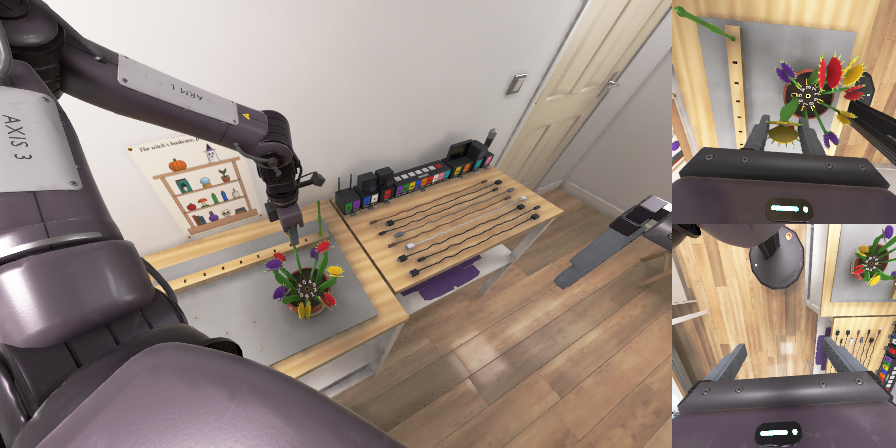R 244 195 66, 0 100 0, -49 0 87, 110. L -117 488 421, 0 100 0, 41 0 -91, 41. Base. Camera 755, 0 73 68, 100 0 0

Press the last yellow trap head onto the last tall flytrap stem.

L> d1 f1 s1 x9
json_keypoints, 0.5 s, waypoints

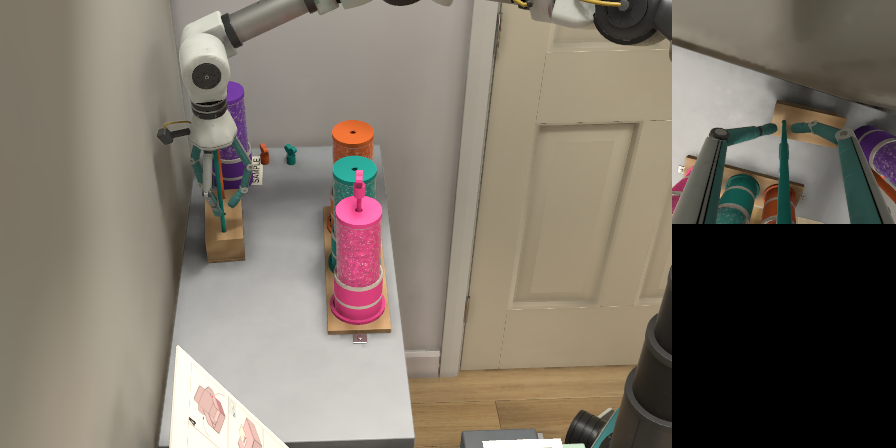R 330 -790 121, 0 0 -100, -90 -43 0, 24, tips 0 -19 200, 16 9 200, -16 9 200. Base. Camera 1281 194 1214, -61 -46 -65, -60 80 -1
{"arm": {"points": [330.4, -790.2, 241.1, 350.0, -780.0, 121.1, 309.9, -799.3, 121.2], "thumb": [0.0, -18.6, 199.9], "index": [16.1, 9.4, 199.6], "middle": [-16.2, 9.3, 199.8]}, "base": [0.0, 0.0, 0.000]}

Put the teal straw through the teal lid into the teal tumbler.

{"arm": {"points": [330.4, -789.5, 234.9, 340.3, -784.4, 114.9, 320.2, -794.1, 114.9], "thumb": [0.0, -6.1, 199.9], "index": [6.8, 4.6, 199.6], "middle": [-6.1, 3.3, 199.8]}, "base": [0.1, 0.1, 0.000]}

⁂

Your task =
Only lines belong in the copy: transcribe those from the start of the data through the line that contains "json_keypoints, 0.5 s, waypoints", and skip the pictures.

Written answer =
R 244 195 66, 0 100 0, -49 0 87, 110. L -117 488 421, 0 100 0, 41 0 -91, 41. Base. Camera 755, 0 73 68, 100 0 0

Press the last yellow trap head onto the last tall flytrap stem.

L> d1 f1 s1 x9
json_keypoints, 0.5 s, waypoints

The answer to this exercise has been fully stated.